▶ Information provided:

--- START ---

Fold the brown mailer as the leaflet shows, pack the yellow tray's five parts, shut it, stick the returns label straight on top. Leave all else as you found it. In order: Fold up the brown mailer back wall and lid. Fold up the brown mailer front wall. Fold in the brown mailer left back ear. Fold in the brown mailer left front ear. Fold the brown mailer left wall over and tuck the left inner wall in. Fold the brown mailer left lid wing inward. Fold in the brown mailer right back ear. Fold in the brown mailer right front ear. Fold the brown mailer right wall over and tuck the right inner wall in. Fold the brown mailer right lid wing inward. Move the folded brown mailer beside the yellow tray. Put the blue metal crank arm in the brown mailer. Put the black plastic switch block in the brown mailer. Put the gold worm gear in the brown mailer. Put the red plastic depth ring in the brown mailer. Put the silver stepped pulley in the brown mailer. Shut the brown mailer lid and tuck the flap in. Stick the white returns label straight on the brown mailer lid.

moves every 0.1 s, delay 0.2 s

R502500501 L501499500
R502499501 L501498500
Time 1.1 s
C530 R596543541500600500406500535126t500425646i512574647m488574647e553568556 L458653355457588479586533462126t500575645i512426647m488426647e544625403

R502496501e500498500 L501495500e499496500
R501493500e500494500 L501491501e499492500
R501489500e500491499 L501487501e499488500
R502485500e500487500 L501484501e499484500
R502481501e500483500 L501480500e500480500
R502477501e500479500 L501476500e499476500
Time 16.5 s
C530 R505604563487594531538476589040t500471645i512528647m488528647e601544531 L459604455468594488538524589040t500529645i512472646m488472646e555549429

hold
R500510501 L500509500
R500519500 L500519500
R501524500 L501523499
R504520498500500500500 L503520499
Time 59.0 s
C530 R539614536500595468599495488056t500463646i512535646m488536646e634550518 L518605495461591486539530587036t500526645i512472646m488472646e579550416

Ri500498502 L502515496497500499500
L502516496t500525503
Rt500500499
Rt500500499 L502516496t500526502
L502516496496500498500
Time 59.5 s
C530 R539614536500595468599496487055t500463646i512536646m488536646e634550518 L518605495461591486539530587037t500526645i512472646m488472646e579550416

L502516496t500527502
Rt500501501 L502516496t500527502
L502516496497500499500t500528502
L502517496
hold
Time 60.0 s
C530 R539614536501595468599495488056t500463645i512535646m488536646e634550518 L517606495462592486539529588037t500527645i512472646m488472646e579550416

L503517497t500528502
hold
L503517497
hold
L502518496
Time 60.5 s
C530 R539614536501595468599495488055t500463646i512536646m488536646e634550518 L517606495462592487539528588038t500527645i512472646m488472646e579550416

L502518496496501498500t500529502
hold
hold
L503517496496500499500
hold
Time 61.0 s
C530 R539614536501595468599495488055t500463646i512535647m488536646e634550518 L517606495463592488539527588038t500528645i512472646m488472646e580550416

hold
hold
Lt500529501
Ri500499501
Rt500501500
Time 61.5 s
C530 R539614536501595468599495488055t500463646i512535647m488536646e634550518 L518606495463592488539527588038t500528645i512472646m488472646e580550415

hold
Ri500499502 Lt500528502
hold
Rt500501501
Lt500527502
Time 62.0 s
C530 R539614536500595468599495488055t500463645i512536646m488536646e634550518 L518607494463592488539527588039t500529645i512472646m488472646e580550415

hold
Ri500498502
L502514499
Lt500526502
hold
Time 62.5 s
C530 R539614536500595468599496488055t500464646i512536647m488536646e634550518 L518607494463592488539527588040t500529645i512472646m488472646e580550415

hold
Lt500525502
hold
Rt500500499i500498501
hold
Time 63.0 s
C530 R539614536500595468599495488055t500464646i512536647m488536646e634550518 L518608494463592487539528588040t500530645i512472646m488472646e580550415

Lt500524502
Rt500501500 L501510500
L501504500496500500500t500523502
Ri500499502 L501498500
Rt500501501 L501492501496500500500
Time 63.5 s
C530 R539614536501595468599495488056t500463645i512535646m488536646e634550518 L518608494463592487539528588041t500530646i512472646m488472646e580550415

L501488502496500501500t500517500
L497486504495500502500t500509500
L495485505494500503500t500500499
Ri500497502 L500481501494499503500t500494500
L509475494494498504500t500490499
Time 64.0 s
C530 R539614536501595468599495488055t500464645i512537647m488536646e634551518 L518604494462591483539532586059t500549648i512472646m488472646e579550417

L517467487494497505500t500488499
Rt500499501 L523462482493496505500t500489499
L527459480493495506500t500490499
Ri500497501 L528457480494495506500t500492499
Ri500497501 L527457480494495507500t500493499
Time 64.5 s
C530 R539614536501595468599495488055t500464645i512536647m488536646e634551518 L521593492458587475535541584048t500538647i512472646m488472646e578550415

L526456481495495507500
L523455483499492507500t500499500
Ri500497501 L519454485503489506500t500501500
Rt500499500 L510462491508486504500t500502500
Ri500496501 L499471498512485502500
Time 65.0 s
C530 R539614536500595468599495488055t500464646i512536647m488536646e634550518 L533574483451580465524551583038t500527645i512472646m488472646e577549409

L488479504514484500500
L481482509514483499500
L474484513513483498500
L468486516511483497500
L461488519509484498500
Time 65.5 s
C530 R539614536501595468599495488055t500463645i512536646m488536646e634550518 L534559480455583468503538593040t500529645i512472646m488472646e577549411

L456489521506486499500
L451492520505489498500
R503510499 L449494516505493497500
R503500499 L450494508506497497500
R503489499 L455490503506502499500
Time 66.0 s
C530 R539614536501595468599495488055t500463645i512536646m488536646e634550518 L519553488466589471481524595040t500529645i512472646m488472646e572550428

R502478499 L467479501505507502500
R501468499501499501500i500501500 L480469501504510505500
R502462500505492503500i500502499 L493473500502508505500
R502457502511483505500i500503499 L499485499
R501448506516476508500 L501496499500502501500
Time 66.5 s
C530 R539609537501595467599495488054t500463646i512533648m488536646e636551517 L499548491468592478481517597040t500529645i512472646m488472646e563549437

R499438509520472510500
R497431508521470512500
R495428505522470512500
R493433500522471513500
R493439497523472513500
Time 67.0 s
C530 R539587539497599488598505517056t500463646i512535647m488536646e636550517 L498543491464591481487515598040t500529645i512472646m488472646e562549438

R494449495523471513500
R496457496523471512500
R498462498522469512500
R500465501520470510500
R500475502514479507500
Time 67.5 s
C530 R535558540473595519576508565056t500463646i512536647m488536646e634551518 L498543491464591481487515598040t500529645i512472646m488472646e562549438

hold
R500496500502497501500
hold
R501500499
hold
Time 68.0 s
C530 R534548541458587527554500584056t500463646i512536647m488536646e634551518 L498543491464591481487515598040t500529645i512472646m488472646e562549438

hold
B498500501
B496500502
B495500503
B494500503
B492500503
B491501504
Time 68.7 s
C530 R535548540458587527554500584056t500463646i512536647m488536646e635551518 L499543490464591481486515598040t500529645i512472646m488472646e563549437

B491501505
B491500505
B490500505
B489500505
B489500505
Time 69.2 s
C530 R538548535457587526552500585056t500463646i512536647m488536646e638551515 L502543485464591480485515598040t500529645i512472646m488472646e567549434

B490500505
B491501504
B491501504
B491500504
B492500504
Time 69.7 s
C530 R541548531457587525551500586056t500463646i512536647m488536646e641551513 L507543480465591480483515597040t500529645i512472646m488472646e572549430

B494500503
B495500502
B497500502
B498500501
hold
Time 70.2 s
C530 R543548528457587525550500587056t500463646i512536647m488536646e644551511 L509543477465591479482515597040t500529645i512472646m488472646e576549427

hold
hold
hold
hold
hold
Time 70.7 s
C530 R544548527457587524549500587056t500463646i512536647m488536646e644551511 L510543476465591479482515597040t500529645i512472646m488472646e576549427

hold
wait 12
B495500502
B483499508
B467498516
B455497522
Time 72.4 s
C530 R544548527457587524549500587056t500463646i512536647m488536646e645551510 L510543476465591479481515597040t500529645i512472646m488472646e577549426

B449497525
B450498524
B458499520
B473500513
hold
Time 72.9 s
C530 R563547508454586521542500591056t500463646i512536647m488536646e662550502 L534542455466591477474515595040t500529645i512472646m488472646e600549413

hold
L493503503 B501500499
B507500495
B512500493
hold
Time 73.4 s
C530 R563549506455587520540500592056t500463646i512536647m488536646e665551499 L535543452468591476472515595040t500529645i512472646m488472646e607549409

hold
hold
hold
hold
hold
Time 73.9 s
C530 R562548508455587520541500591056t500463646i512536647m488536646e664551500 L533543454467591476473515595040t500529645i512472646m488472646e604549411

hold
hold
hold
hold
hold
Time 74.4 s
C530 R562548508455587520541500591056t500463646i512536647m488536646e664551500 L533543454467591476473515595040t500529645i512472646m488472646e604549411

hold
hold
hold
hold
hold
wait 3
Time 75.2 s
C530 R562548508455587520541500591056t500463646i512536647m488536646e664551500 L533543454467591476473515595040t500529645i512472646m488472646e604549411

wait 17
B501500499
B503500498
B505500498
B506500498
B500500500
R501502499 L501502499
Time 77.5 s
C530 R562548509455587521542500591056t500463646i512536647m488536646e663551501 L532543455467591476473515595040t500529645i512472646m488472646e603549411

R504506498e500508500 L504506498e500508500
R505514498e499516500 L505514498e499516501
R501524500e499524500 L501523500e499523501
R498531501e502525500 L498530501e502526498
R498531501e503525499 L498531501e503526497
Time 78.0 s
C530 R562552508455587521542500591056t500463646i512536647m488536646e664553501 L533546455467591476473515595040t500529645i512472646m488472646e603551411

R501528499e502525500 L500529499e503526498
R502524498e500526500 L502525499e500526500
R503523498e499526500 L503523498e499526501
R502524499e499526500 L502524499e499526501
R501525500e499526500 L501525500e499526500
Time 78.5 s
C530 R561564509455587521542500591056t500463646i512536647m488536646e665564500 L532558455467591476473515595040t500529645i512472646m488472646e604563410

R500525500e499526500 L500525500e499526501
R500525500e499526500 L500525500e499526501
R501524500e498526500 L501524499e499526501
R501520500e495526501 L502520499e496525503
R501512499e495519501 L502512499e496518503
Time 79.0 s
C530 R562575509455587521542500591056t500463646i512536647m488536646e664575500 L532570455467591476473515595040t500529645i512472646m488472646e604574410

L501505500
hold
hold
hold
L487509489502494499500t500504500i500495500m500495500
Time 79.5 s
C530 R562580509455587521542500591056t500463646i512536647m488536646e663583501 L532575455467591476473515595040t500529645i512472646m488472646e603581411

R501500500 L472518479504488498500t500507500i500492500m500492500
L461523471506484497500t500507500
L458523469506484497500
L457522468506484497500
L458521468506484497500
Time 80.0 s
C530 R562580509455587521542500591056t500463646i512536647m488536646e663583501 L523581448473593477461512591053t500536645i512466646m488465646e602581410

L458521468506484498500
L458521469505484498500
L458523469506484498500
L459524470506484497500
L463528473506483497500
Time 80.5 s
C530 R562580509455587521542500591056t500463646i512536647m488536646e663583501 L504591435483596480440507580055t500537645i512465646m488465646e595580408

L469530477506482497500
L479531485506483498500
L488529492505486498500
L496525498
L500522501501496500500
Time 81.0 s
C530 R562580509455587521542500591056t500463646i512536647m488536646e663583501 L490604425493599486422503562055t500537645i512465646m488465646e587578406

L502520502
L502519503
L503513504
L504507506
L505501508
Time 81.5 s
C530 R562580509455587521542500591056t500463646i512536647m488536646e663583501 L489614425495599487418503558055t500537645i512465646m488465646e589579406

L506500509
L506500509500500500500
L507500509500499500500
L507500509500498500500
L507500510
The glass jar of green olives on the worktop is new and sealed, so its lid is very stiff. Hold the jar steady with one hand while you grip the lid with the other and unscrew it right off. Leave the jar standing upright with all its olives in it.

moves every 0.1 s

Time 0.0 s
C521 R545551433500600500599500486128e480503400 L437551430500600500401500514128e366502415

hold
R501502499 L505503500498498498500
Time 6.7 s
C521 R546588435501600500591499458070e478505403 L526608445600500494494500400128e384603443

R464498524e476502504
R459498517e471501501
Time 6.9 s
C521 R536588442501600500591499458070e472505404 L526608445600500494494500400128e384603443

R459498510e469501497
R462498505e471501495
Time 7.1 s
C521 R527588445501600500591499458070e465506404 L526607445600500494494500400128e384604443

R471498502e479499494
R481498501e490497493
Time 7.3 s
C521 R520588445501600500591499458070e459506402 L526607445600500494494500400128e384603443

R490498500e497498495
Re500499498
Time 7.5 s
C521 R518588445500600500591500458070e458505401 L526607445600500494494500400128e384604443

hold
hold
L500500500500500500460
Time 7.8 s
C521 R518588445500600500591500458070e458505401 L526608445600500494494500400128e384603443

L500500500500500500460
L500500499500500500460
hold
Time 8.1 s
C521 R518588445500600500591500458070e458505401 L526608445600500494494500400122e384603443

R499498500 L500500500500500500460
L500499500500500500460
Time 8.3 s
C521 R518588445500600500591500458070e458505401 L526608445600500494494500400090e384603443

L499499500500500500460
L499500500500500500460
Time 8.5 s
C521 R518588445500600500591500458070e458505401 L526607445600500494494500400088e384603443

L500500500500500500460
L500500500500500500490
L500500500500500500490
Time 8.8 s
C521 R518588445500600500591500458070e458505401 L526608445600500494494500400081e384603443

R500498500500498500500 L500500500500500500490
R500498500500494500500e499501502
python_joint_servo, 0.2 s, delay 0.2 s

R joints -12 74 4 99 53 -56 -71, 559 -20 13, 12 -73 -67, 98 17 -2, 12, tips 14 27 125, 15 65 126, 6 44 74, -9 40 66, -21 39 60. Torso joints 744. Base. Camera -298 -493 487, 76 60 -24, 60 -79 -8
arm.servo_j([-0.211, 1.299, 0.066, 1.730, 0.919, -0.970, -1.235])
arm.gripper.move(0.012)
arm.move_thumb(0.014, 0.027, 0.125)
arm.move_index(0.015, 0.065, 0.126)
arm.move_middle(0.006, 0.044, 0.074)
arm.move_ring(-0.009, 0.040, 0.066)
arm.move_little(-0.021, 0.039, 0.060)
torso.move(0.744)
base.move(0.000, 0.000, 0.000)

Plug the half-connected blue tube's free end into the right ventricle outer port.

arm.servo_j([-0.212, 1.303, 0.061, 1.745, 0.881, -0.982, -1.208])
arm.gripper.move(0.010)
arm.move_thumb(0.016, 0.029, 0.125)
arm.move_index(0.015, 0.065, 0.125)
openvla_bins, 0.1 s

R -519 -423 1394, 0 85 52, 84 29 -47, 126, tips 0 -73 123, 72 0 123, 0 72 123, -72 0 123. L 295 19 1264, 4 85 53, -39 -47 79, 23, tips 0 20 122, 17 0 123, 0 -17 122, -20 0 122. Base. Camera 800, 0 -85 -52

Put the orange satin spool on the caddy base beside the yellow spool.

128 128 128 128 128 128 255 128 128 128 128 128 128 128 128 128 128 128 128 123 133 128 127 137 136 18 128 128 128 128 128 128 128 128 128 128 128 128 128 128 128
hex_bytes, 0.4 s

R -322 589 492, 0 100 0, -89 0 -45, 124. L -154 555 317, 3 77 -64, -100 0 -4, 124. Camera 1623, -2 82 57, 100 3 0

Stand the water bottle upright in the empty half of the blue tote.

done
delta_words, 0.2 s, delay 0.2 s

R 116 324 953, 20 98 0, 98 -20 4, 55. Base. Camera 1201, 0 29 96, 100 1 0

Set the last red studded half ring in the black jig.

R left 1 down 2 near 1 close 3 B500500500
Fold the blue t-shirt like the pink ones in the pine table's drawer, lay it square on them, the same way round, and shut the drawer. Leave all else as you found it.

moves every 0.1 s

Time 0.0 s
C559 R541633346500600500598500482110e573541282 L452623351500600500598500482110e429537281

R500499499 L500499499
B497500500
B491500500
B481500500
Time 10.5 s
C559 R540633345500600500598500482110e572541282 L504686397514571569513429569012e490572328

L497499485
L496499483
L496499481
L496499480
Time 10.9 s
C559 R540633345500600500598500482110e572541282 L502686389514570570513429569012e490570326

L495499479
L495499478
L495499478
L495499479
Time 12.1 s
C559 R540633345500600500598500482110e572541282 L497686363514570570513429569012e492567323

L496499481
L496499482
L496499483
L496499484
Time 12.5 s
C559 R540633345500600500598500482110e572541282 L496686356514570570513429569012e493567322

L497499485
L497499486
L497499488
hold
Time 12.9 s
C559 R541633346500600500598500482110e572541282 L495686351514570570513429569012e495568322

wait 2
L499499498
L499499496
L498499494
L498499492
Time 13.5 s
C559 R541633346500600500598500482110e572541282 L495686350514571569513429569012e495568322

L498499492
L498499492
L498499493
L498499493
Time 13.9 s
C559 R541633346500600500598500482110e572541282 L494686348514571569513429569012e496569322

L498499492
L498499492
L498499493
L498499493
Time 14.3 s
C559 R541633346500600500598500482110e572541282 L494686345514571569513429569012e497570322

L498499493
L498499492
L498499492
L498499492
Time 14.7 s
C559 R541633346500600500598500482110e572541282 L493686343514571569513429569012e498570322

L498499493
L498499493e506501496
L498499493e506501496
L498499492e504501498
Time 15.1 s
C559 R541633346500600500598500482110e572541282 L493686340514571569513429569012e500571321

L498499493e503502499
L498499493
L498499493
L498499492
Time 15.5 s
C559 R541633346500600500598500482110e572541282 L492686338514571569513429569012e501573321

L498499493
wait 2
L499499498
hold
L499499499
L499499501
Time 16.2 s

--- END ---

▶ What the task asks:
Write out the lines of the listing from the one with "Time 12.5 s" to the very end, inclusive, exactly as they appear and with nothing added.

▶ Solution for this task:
Time 12.5 s
C559 R540633345500600500598500482110e572541282 L496686356514570570513429569012e493567322

L497499485
L497499486
L497499488
hold
Time 12.9 s
C559 R541633346500600500598500482110e572541282 L495686351514570570513429569012e495568322

wait 2
L499499498
L499499496
L498499494
L498499492
Time 13.5 s
C559 R541633346500600500598500482110e572541282 L495686350514571569513429569012e495568322

L498499492
L498499492
L498499493
L498499493
Time 13.9 s
C559 R541633346500600500598500482110e572541282 L494686348514571569513429569012e496569322

L498499492
L498499492
L498499493
L498499493
Time 14.3 s
C559 R541633346500600500598500482110e572541282 L494686345514571569513429569012e497570322

L498499493
L498499492
L498499492
L498499492
Time 14.7 s
C559 R541633346500600500598500482110e572541282 L493686343514571569513429569012e498570322

L498499493
L498499493e506501496
L498499493e506501496
L498499492e504501498
Time 15.1 s
C559 R541633346500600500598500482110e572541282 L493686340514571569513429569012e500571321

L498499493e503502499
L498499493
L498499493
L498499492
Time 15.5 s
C559 R541633346500600500598500482110e572541282 L492686338514571569513429569012e501573321

L498499493
wait 2
L499499498
hold
L499499499
L499499501
Time 16.2 s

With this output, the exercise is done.